However, there have been a small number of consequences which we have been working on. Obviously not show stoppers otherwise the planned work would have been reversed, but oddities.
One of them was that we were having difficulty getting SNMP from some of our LNSs, which meant some of our monitoring was unavailable. This had left us scratching our heads somewhat as the LNSs were not rebooted or reloaded or anything.
Then, another snag was that today one of our servers that does syslog started to run out of disk. Again, a puzzle. But this was easier to understand just by looking at the logs.
It turns out these are related. We have some debug logs from the LNSs related to setting up PPP sessions and allocation of IP addresses. These are kept for a couple of days to help resolve any connection problems.
One of the things logged is the IPv6 allocation, and this is logged by logging the DHCPv6 request/reply exchange from the customer router. Usually these either happen once after connection or maybe once an hour.

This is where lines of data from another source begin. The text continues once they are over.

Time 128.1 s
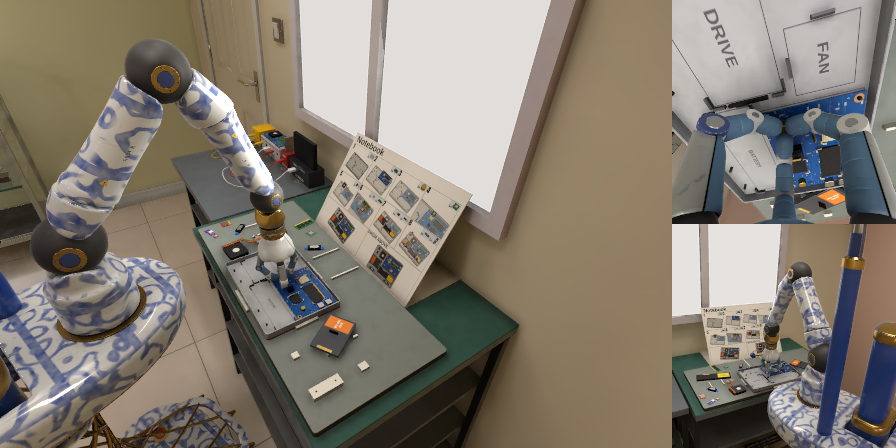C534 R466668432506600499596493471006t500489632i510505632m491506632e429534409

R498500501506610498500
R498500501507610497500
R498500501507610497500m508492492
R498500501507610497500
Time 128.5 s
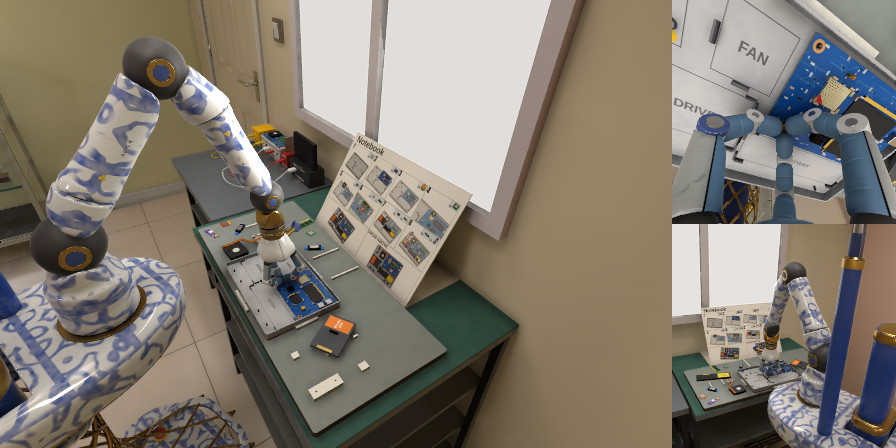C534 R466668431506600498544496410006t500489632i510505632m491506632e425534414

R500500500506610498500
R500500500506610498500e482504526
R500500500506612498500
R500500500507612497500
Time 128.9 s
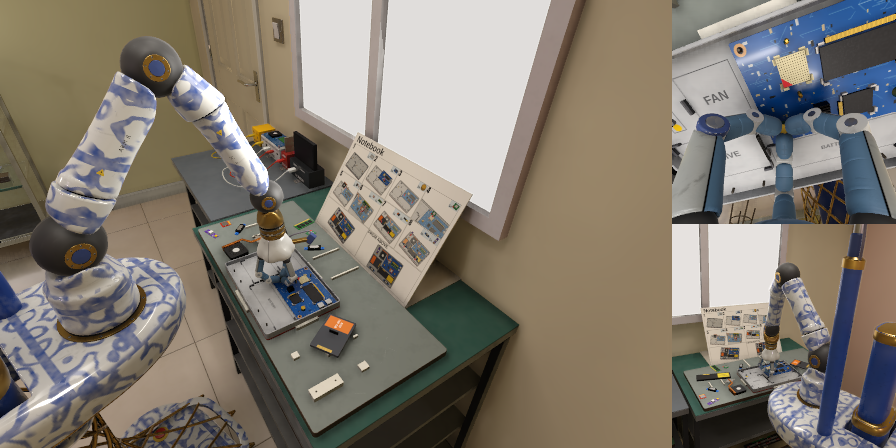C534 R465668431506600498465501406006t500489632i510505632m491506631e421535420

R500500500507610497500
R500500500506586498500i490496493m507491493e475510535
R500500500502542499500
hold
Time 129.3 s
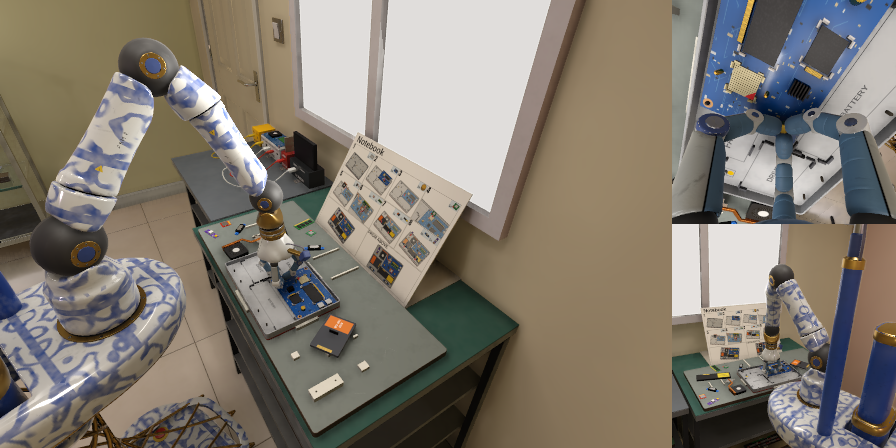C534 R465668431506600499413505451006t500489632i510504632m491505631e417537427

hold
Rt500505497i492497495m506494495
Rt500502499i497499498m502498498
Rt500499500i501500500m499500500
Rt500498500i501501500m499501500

The problem, it seems, is rather odd. Some customers still use the Technicolor ADSL broadband routers that we used to sell from years ago. It seems many of these got upset in a rather odd way after the work on Thursday. We can see no logical reason for this, but they are now in a state where they are on-line and working, but generating approximately 1GB of uplink traffic a day, each, sending DHPCv6 requests! We were logging all of these. It seems the logging may actually have been so much load that it was impacting the SNMP responses.
The fix is rebooting the Technicolor routers, which, thankfully, we can do remotely.
But this gives me a slight insight in to the difficulty of collecting Internet Connection Records. Each of these DHCPv6 exchanges would be something that might well be logged as an ICR.
In practice, just trying to log this one type of packet we could not keep up - the log file was only 16GB (158 million entries) since 4am today. Looking at the traffic levels, that is a tiny fraction of the number of requests being sent by these routers. Our LNS logging system has built in limiting to try and avoid overloading things, and it was being pushed to the limits.
If we had to log every session (TCP/UDP/SCTP/IPSEC/ICMP, etc) there is just no way any of our existing kit could keep up. Of course it wasn't designed to! It was designed to shift packets quickly and provide Internet access to our customers, not snoop on anybody.
This also highlights the issue with any deliberate generation of ICRs by s/w on customer networks. It is easy with relatively low levels of traffic to cause a lot of ICRs to be created, if the #IPBill passes.